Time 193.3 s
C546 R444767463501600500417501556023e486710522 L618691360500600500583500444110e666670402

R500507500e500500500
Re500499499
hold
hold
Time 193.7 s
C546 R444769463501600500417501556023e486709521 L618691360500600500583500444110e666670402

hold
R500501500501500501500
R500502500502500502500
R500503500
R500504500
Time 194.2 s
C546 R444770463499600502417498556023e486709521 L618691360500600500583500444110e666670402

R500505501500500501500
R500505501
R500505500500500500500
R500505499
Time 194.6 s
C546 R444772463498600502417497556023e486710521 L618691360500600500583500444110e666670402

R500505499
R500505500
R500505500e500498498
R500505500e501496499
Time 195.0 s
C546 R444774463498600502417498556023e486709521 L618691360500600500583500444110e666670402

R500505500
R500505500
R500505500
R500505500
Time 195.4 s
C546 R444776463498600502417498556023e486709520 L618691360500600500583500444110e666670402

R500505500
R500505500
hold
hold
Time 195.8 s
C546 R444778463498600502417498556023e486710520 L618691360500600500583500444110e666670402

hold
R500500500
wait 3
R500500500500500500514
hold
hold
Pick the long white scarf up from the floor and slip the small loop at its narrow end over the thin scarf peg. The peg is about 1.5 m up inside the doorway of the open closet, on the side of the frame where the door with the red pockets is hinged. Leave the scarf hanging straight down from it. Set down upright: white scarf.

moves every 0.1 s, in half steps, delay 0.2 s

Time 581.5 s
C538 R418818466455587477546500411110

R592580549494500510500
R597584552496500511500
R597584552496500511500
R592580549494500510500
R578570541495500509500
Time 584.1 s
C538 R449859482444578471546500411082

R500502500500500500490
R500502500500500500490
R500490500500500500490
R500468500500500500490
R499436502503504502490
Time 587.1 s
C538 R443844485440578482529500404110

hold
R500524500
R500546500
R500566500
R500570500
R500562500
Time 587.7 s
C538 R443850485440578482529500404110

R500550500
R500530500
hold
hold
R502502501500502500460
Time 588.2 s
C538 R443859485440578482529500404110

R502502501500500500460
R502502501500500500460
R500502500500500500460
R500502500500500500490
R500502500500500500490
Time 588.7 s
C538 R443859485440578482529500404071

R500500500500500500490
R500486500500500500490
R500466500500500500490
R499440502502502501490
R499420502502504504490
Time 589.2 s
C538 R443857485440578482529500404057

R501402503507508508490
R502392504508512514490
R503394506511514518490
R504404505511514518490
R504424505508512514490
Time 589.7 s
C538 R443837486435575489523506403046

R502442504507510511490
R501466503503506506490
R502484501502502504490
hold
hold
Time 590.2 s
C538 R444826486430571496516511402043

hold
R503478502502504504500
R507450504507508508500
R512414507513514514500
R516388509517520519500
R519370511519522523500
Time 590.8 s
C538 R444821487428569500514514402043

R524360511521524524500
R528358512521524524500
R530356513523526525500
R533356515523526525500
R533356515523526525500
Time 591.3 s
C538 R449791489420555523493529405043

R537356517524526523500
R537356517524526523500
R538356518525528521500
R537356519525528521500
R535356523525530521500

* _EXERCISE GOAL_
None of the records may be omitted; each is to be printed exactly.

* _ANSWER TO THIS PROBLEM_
Time 193.3 s
C546 R444767463501600500417501556023e486710522 L618691360500600500583500444110e666670402

R500507500e500500500
Re500499499
hold
hold
Time 193.7 s
C546 R444769463501600500417501556023e486709521 L618691360500600500583500444110e666670402

hold
R500501500501500501500
R500502500502500502500
R500503500
R500504500
Time 194.2 s
C546 R444770463499600502417498556023e486709521 L618691360500600500583500444110e666670402

R500505501500500501500
R500505501
R500505500500500500500
R500505499
Time 194.6 s
C546 R444772463498600502417497556023e486710521 L618691360500600500583500444110e666670402

R500505499
R500505500
R500505500e500498498
R500505500e501496499
Time 195.0 s
C546 R444774463498600502417498556023e486709521 L618691360500600500583500444110e666670402

R500505500
R500505500
R500505500
R500505500
Time 195.4 s
C546 R444776463498600502417498556023e486709520 L618691360500600500583500444110e666670402

R500505500
R500505500
hold
hold
Time 195.8 s
C546 R444778463498600502417498556023e486710520 L618691360500600500583500444110e666670402

hold
R500500500
wait 3
R500500500500500500514
hold
hold
Pick the long white scarf up from the floor and slip the small loop at its narrow end over the thin scarf peg. The peg is about 1.5 m up inside the doorway of the open closet, on the side of the frame where the door with the red pockets is hinged. Leave the scarf hanging straight down from it. Set down upright: white scarf.

moves every 0.1 s, in half steps, delay 0.2 s

Time 581.5 s
C538 R418818466455587477546500411110

R592580549494500510500
R597584552496500511500
R597584552496500511500
R592580549494500510500
R578570541495500509500
Time 584.1 s
C538 R449859482444578471546500411082

R500502500500500500490
R500502500500500500490
R500490500500500500490
R500468500500500500490
R499436502503504502490
Time 587.1 s
C538 R443844485440578482529500404110

hold
R500524500
R500546500
R500566500
R500570500
R500562500
Time 587.7 s
C538 R443850485440578482529500404110

R500550500
R500530500
hold
hold
R502502501500502500460
Time 588.2 s
C538 R443859485440578482529500404110

R502502501500500500460
R502502501500500500460
R500502500500500500460
R500502500500500500490
R500502500500500500490
Time 588.7 s
C538 R443859485440578482529500404071

R500500500500500500490
R500486500500500500490
R500466500500500500490
R499440502502502501490
R499420502502504504490
Time 589.2 s
C538 R443857485440578482529500404057

R501402503507508508490
R502392504508512514490
R503394506511514518490
R504404505511514518490
R504424505508512514490
Time 589.7 s
C538 R443837486435575489523506403046

R502442504507510511490
R501466503503506506490
R502484501502502504490
hold
hold
Time 590.2 s
C538 R444826486430571496516511402043

hold
R503478502502504504500
R507450504507508508500
R512414507513514514500
R516388509517520519500
R519370511519522523500
Time 590.8 s
C538 R444821487428569500514514402043

R524360511521524524500
R528358512521524524500
R530356513523526525500
R533356515523526525500
R533356515523526525500
Time 591.3 s
C538 R449791489420555523493529405043

R537356517524526523500
R537356517524526523500
R538356518525528521500
R537356519525528521500
R535356523525530521500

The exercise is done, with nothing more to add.